また、ブラシ21の個数は2つに限られるものではなく、極数と同じ数である8つまでブラシ21を増やすことも可能である。
1 電動モータ
2 ヨーク
3 アーマチュア
4 リングマグネット
5 回転軸
6 アーマチュアコア
7 アーマチュアコイル
9 ティース
12 巻線
12a 巻き始め端
12b 巻き終わり端
13 コンミテータ
14 セグメント
21 ブラシ
25 接続線
26 交差部
30a 1つ目の組
30b 2つ目の組
7U1 第1U相コイル
7U2 第2U相コイル
7V1 第1V相コイル
7V2 第2V相コイル
7W1 第1W相コイル
7W2 第2W相コイル

Claims (8)

  1. 複数の磁極を有するヨークと、
    前記ヨークに回転自在に支持される回転軸と、
    前記回転軸に取り付けられ、巻線が巻回される複数のティースを有するアーマチュアコアと、
    前記回転軸に取り付けられ、前記巻線が接続される複数のセグメントを有するコンミテータと、
    前記セグメントに摺接され、前記巻線に給電を行うための少なくとも2つのブラシとを備え、
    所定の前記ティースに、前記巻線を集中巻方式にて巻回してアーマチュアコイルを形成すると共に、同電位となる前記セグメント同士を短絡するように前記巻線を配線して接続線を形成し、
    前記アーマチュアコイル及び前記接続線を、1本の前記巻線で一連に形成し、
    前記複数のセグメントのうち、前記ティースから引き出した前記巻線が接続されるセグメントを第1セグメントとし、前記ティースに引き込む前記巻線が接続されるセグメントを第2セグメントとしたとき、これら第1セグメントと第2セグメントとが隣り合うように配置され、
    前記第1セグメントに接続されている前記巻線と、前記第2セグメントに接続されている前記巻線とが、前記コンミテータと前記アーマチュアコアとの間で交差して複数の交差部を形成していることを特徴とする電動モータ。
  2. 前記複数の交差部が、周方向に等間隔に配置されていることを特徴とする請求項1に記載の電動モータ。
  3. 前記巻線の巻き始め端と、前記巻線の巻き終わり端とが同一の前記セグメントに接続されていることを特徴とする請求項1又は請求項2に記載の電動モータ。
  4. 前記巻線の引き回し方向が常に同一方向になるように前記巻線を引き回すと共に、同電位となる前記セグメントに前記巻線を接続していく順番が、前記巻線の引き回し方向とは逆方向になっていることを特徴とする請求項1〜請求項3の何れか1項に記載の電動モータ。
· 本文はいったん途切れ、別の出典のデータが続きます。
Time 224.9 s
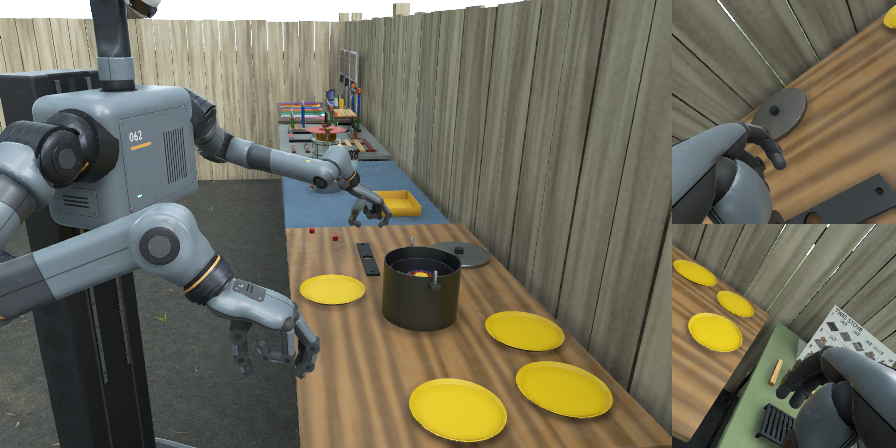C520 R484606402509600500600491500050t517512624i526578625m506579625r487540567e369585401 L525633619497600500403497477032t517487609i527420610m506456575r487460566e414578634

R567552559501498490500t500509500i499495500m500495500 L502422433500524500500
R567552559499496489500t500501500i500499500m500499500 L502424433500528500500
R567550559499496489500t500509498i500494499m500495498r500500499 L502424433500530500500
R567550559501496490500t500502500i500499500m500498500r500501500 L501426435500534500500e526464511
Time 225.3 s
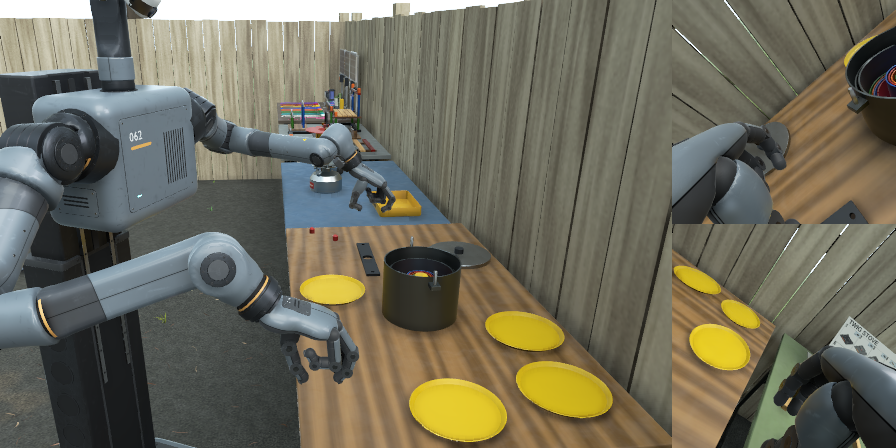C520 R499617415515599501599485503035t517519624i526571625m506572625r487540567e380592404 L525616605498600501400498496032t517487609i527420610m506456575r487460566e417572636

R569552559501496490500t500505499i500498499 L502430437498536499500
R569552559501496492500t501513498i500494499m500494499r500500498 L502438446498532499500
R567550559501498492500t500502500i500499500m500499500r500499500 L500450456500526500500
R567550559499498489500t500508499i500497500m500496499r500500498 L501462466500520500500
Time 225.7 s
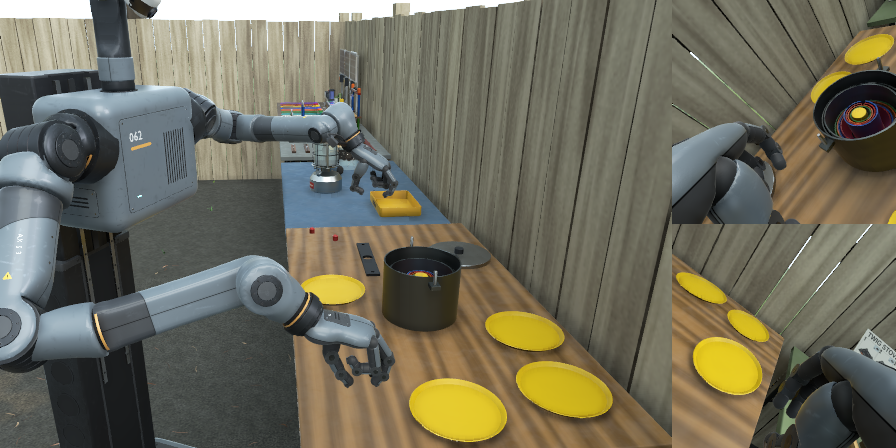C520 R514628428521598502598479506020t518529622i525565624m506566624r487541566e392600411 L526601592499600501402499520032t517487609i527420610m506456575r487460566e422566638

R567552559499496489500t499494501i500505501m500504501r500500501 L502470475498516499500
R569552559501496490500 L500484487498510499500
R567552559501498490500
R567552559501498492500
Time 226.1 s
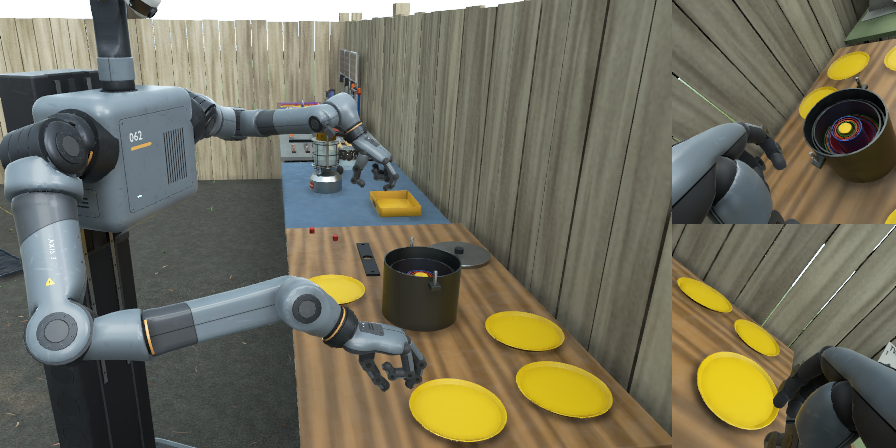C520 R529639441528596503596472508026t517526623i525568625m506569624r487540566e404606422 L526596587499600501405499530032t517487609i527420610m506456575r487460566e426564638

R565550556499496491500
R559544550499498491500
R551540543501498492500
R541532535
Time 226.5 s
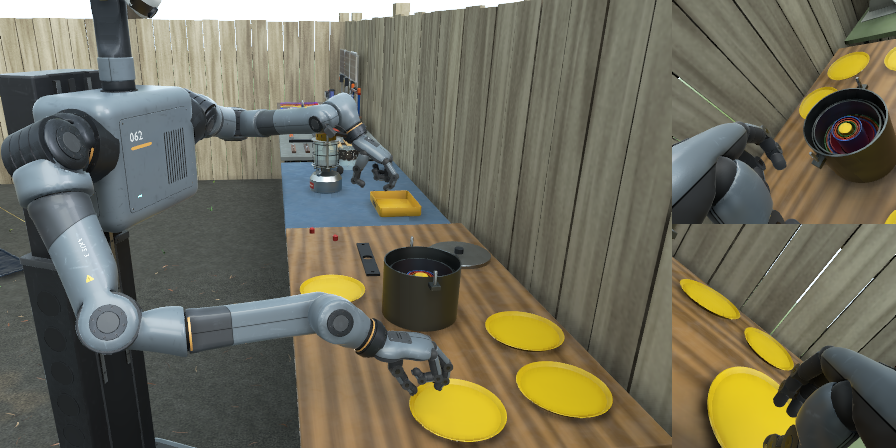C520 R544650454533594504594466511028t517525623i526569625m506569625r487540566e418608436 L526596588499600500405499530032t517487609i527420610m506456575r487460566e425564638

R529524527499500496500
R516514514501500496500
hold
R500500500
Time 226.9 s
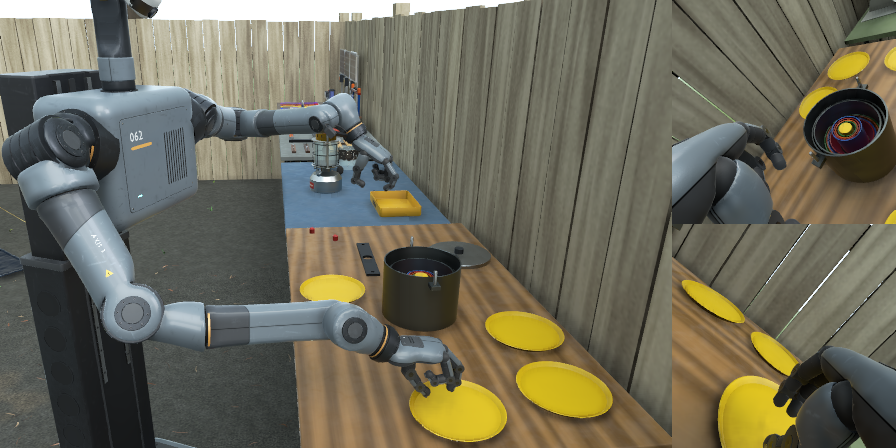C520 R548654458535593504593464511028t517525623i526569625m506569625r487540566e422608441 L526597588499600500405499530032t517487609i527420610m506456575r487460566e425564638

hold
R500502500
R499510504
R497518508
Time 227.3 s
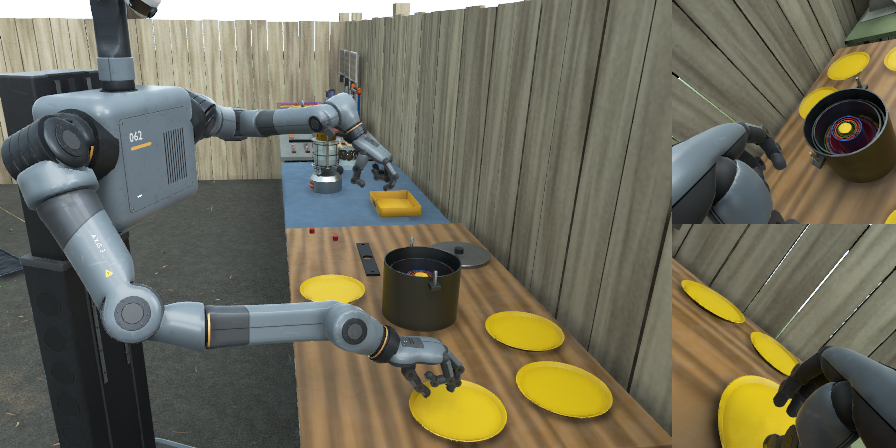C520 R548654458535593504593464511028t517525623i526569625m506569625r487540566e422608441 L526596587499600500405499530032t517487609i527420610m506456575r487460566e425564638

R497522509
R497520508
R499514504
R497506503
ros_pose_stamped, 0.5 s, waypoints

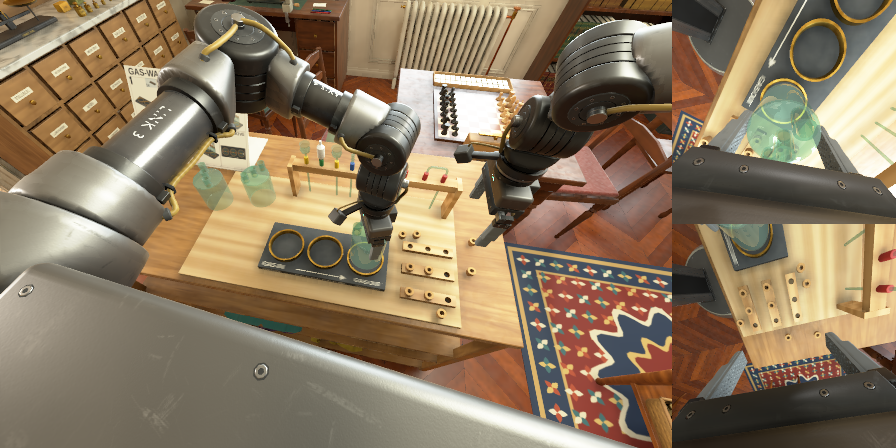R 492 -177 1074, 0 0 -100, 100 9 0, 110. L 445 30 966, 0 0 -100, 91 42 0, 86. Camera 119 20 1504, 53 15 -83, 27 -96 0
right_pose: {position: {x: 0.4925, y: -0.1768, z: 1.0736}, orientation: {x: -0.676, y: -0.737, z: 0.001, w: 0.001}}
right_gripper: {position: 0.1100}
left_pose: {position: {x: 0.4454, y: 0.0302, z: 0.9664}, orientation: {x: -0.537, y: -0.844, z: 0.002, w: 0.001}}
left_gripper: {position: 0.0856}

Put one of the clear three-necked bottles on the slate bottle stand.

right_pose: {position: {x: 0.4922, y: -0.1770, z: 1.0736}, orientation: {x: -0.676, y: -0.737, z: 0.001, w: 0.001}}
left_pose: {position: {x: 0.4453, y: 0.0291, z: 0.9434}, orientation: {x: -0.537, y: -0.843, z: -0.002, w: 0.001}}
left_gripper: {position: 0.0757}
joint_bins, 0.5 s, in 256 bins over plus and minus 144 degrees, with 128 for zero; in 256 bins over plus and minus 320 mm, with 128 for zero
  5. 前記複数のティースのうち、同相のティースに前記巻線を連続に巻回し、
    同相同士のティースに前記巻線を巻回していく順番が、前記巻線の引き回し方向と同方向になっていることを特徴とする請求項4に記載の電動モータ。
  6. 1本の前記巻線で一連に形成された前記アーマチュアコイルと前記接続線の組を2組設け、
    これら2組のうち、
    1つ目の組の前記巻線の巻き始め端が接続される前記セグメントを第1巻き始めセグメント、1つ目の組の前記巻線の巻き終わり端が接続される前記セグメントを第1巻き終わりセグメントとし、
    2つ目の組の前記巻線の巻き始め端が接続される前記セグメントを第2巻き始めセグメント、2つ目の組の前記巻線の巻き終わり端が接続される前記セグメントを第2巻き終わりセグメントとし、
    前記第1巻き始めセグメントと前記第2巻き始めセグメントとを、前記回転軸を中心に点対称位置に配置し、
    前記第1巻き始めセグメントと前記第2巻き終わりセグメントとを、同一セグメントとすると共に、前記第2巻き始めセグメントと前記第1巻き終わりセグメントとを、同一セグメントとしたことを特徴とする請求項1〜請求項5の何れか1項に記載の電動モータ。
  7. 前記磁極を8極、前記ティースの個数を6つ、前記セグメントの個数を12個に設定したことを特徴とする請求項1〜請求項6の何れか1項に記載の電動モータ。
  8. 前記ブラシの個数を2つに設定し、これら2つの前記ブラシを、それぞれ2つの磁極を間に挟んで両側に存在する2つの磁極の中心に配置したことを特徴とする請求項1〜請求項7の何れかに記載の電動モータ。